Why Reading the Console Matters
The headline error is often generic. The Console usually gives better clues about:
- which package failed
- which version is incompatible
- whether a dependency cannot be found
- whether a package requires a different Unity version
If you skip the Console, you may miss the real cause.
Check the Project's Package State
If this error started after installing or updating packages, look at:
- the currently installed package versions
- the package manifest
- whether the project expects older or newer package versions
- whether the lock file points to a different resolved package state
- whether a Git URL, local path, or scoped registry is unavailable
Beginners often accidentally create this problem by updating packages without checking compatibility.
What Not To Do First
Avoid these first reactions:
- deleting random package entries
- updating every package at once
- changing Unity versions repeatedly
- removing VRChat SDK packages manually without checking Creator Companion
- deleting project folders outside
Packagesbecause a package error appeared
Those actions can turn a fixable dependency issue into a wider project recovery problem.
Safe Manifest Checks
If you need to inspect Packages/manifest.json, start with simple checks:
- Is the file valid JSON?
- Are package names wrapped in quotes?
- Are commas placed correctly between entries?
- Did a copied tutorial line use the wrong quote character or missing comma?
- Is a local path or Git URL still available?
- Is a scoped registry still configured if the package depends on one?
Do not rewrite the whole file unless you know exactly what the intended package set should be.
Common Beginner Mistakes
Updating several packages at once.
This makes it harder to see which package caused the dependency problem. Revert or review the newest risky package change first.
Mixing tutorial instructions from different Unity versions.

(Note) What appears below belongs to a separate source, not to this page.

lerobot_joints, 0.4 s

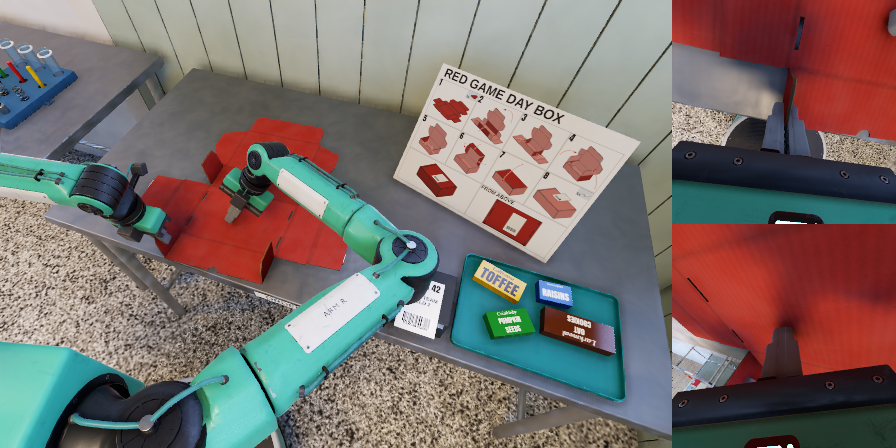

A tutorial may assume a package version, render pipeline, or Unity version that does not match your project. Check version assumptions before copying package lines.
Editing package files without backups.
This makes recovery more difficult if the project stops resolving correctly. Copy the project or at least the Packages folder before manual edits.
Continuing scene work while packages are broken.
If package resolution is failing, stop and fix that first. Broken package state can hide editor tools, scripts, SDK panels, and compile errors.
Deleting the lock file without understanding why.
Sometimes Unity can regenerate package resolution, but deleting lock-file data blindly can also make troubleshooting harder. Prefer a backup and a clear reason before removing package files.
Practical Fix Strategy
If you do not know exactly what broke, use this order:
- Read the Console
- Check Package Manager
- Check recent package changes
- Revert the newest risky change first
- Reopen Unity
- Let it resolve packages again
This is much better than random trial-and-error edits.
If the issue is VRChat SDK related, open Creator Companion and check whether the project can be repaired, migrated, or updated there. That is often safer than hand-editing SDK dependency lines.
When a Fresh Test Project Helps
If you are not sure whether the issue is with Unity itself or the project setup, creating a small fresh test project can help.
That allows you to compare:
- whether packages install normally in a new project
- whether the problem exists only in the main project
If a clean project works and the main one does not, the issue is more likely in that project's dependency setup.
Useful next routes
- Package Manager Basics
- Troubleshooting
- Unity Hub Installation
- Unity3D Version Differences
- Creating a Packages.json file
- Getting Started with VRC
Final Advice
The invalid dependencies error looks abstract, but it is usually a solvable package compatibility or project-state problem.
For beginners, the best response is:
- stop making unrelated changes
- back up the project
- read the Console carefully
- fix one dependency issue at a time
That keeps the recovery process controlled and much easier to understand.